65 . The Commission had proposed to the Vice-President to pardon three prisoners.

66 . One of them had been a fifty ‑ eight year old person sentenced to death in 1990 for a murder, the infliction of grievous bodily harm and a rape, whose death sentence had been commuted to life imprisonment without commutation in 1999, following the abolition of capital punishment in Bulgaria (see paragraph 45 above). In 2012 he had requested that his sentence be commuted to life imprisonment with commutation, citing his repentance and good behaviour, and the inhumanity of his sentence. The Commission had noted that that person had already spent twenty ‑ two years in prison, eighteen of which in isolation, under the “special regime” applicable to life prisoners without commutation (see paragraphs 70 , 71 , 73 and 76 below). The Commission had researched his case for six months, and had found a special circumstance – sustainable positive changes in his personality, which made it intolerable for him to continue to serve a sentence of life imprisonment without commutation. That development had been unequivocally established on the basis of the available documents, the reports of the experts who had worked with the prisoner throughout the years of his incarceration, a special psychological expert report obtained by the Commission, and an assessment, based on a variety of methods, of the risk of re ‑ offending. All of those showed that that prisoner was particularly different from other lifers and other prisoners serving long terms of imprisonment. His criminal proclivities had given place to the display of attitudes and behaviour of compassion towards other prisoners and re ‑ consideration of his offences. The offender ’ s profile showed a successful correctional process – which was rare even for persons convicted of similar offences and sentenced to terms of imprisonment that were much shorter than the amount of time that the prisoner had already served. These factors placed him outside the scope of application of Article 38 § 1 of the Criminal Code 1968 (see paragraph 47 above).
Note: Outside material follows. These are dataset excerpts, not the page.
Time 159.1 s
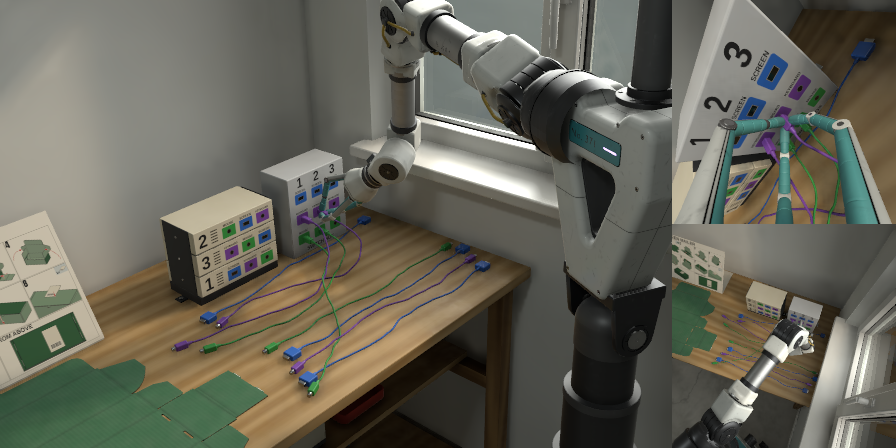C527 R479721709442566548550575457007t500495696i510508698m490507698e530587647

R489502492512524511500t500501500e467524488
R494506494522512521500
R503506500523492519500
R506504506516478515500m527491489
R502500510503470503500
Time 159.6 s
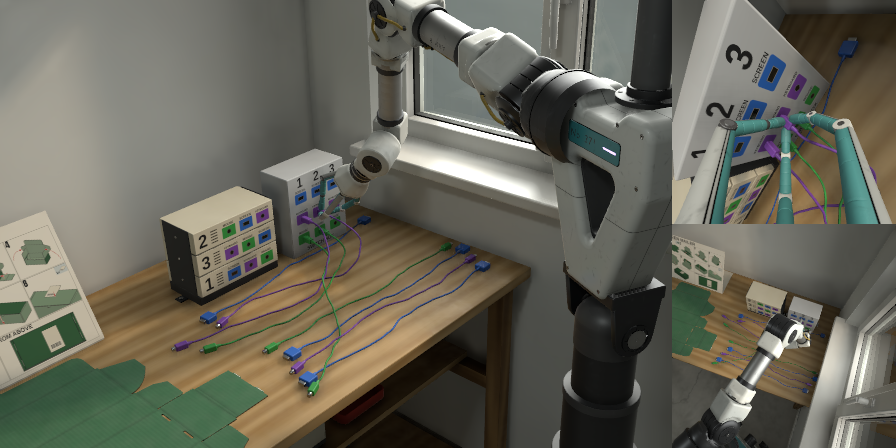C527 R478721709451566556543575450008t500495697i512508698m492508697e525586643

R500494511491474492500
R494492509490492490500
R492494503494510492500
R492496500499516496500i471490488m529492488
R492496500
67 . The Commission had come to the view that the commutation of that prisoner ’ s sentence to life imprisonment with commutation would serve the aims of punishment and would not lessen the moral condemnation of his acts. A pardon would not be tantamount to forgiveness of his criminal past but an acknowledgement of his efforts to distance himself from that past. It would also demonstrate to all other persons sentenced to life imprisonment without commutation that they would be able to improve their situation, because their efforts would be recognised by society, which continued to consider them as members. Lastly, the commutation of life imprisonment without commutation to life imprisonment with commutation did not give rise to a risk of re ‑ offending.
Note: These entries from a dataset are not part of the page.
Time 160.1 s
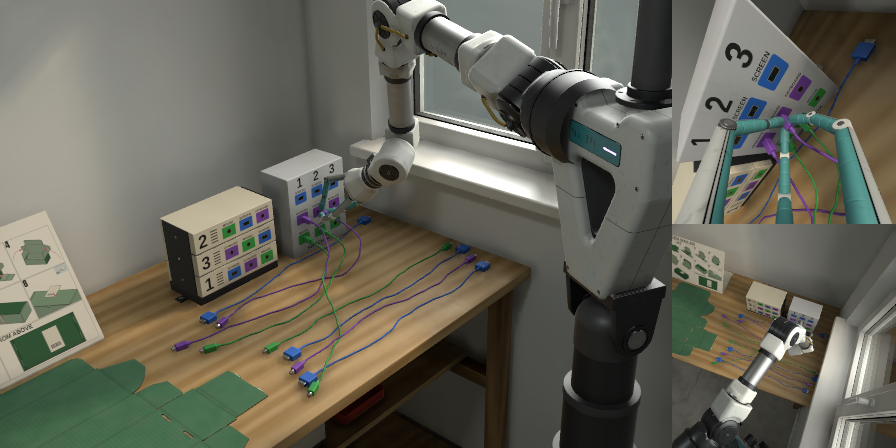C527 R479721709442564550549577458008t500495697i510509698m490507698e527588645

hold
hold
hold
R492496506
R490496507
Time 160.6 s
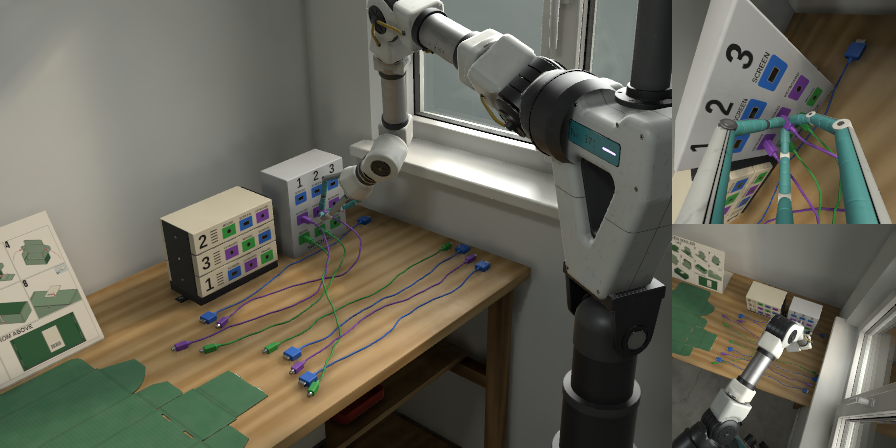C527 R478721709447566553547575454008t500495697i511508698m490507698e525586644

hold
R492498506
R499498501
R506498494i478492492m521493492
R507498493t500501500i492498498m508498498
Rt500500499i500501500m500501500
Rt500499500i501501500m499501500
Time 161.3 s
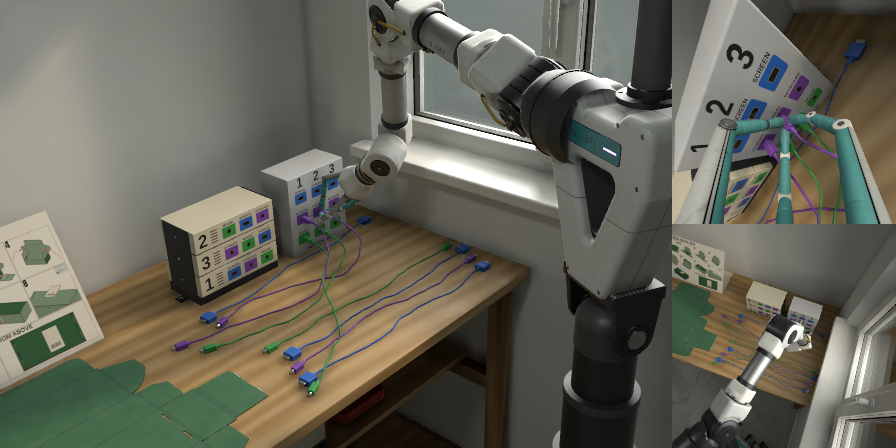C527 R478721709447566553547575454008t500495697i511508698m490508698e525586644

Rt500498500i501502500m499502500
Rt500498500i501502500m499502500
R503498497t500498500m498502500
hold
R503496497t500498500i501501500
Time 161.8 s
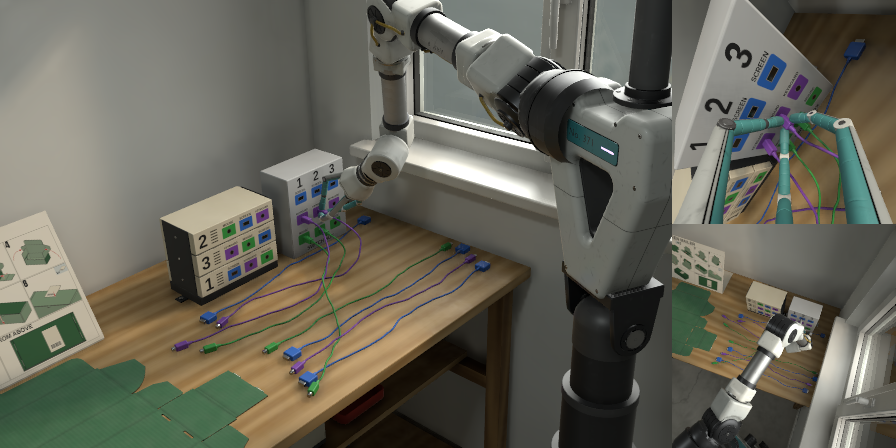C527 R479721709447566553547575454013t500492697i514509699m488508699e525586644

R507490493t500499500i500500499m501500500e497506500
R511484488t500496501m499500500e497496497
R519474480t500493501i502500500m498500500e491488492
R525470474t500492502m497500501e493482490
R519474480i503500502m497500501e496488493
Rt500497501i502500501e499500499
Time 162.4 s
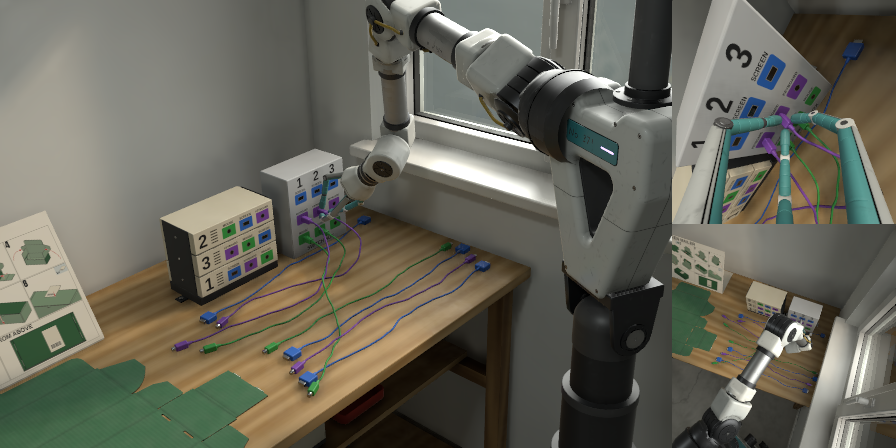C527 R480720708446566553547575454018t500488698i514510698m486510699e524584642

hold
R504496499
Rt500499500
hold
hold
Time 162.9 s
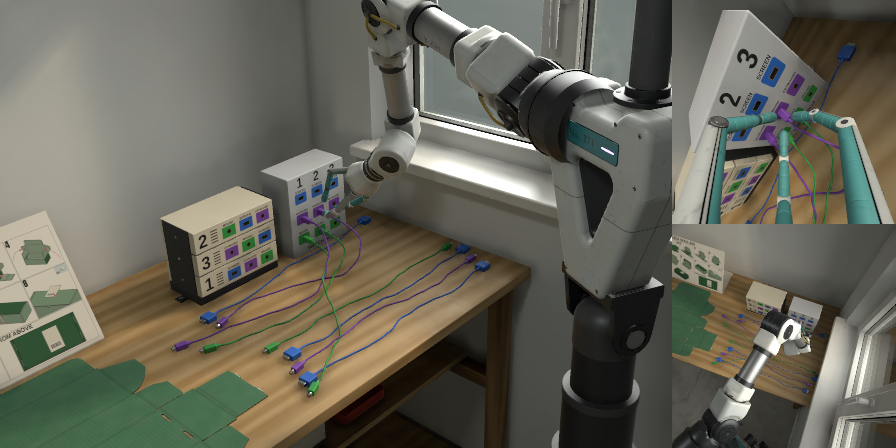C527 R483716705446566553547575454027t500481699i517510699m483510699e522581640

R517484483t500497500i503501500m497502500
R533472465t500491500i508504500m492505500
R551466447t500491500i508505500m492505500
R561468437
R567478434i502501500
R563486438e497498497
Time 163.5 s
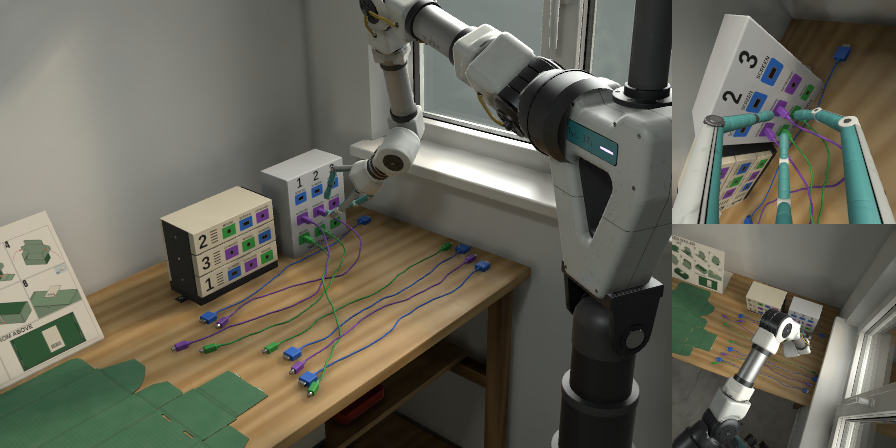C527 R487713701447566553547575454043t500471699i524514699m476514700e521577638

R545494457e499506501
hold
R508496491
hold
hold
68 . The Commission had proposed to the Vice ‑ President to commute the prisoner ’ s sentence on 20 December 2012, and the Vice ‑ President had agreed with the proposal and had done so by decree of 21 January 2013.
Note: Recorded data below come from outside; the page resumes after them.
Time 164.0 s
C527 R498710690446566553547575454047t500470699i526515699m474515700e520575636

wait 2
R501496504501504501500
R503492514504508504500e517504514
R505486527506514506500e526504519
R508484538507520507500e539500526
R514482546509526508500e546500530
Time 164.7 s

3. The prison regime of prisoners serving a life sentence

(a) Under the Execution of Punishments Act 1969

69 . Until June 2009 the regime of life prisoners was governed by sections 127a ‑ 127e of the Execution of Punishments Act 1969 ( Закон за изпълнение на наказанията – “the 1969 Act”), added in 1995, when life imprisonment was introduced as a form of punishment (see paragraph 44 above), as well as by the regulations for the implementation of the Act. Following its amendment with effect from June 2002, the 1969 Act expressly provided for prisoners sentenced to life imprisonment without commutation to be placed under the same prison regime as those serving an ordinary life sentence.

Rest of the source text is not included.